At OSU, the University of Oregon and their counterparts across the nation, donors have taken the place of taxpayers in funding new buildings, underwriting scholarships and endowing professorships. Ray described the influx of private money in positive terms, and appropriately so — without it, Oregon’s biggest universities would be sliding backward. But there are implications that Oregonians, and Americans, must face.

Ray asked, “Is there a point at which we cease to be a public university?” He noted that “being privately funded and having a public mission can create conflicts in priorities.” And he warned, “I often worry about how we will sustain that public mission in the face of declining public financial support; if we fail, there is no Plan B for students who depend on us and the state we serve.”

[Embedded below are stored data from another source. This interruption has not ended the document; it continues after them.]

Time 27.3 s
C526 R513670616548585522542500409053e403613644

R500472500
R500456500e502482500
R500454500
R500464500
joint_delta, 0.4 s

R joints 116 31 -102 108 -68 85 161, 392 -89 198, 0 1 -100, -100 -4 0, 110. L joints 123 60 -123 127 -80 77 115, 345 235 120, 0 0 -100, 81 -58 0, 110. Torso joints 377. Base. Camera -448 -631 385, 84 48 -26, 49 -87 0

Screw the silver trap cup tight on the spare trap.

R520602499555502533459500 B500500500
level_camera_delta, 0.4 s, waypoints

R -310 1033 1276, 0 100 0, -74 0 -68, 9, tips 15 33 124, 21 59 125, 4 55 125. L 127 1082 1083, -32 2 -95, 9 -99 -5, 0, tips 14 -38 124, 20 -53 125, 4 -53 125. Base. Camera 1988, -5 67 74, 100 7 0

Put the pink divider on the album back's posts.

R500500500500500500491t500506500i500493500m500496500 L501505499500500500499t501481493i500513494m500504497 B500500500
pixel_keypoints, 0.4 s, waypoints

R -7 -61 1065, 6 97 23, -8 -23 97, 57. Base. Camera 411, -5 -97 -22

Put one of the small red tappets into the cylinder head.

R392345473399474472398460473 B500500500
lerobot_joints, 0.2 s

State appropriations, Ray wrote, make up 13 percent of OSU’s operating funds. At the University of Oregon it’s down to 9 percent. The retreat of public funding is even more notable in the area of capital construction. Private giving to finance the construction of Oregon University System buildings grew to $113 million in 2007 from $20 million in 1993. By 2007, the amount of state bonds for capital construction on Oregon university campuses totaled only $3.5 million.

http://www.registerguard.com/csp/cms/sites/web/news/sevendays/25289086-35/public-private-oregon-universities-support.csp


but please, continue to talk about how great things were in the 19th century.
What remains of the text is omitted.